Philemon Rupia: There are quite a few who learn music in the church and then leave [to play in bands] . . . But if you look at the origins you can say that it is possible that jazz music started in the church . . . When guitars reached Africa they were in the churches where church members began to play. They were originally people from the churches. Later they were used by other people. 

Interview with Nd. Isaac Kileo, kandakta, and Nd. Philemon Rupia, mwalimu, Kwaya ya Vijana, Msasani Lutheran Church, Dar Es Salaam, April 27, 1994, Interview in Kiswahili, English translation by author, emphasis added. 

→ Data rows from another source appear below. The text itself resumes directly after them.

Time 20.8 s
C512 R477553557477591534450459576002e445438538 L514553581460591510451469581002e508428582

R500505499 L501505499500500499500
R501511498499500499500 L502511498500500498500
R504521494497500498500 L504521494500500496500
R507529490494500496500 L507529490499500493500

Actual musical sounds may confuse the issue about what is popular and what is religious. Yet, a clear distinction is made by most Tanzanians. The chief difference is the location of performance events; typically, religious kwaya communities perform or rehearse in a church while popular jazz dance bands perform in social clubs and halls. The division between secular and sacred performance space is understood. What is not so obvious is the distinction made when identifying and labeling musical sounds as popular. When a kwaya brings guitars, synthesizers, keyboards, and drum machines into the church, a transformation occurs. "They are singing jazz in the church," as one mwalimu of a kwaya told me with a disapproving tone in his voice.(2) The sounds once associated with secular space are brought into a seemingly strange environment and redefine sacred context.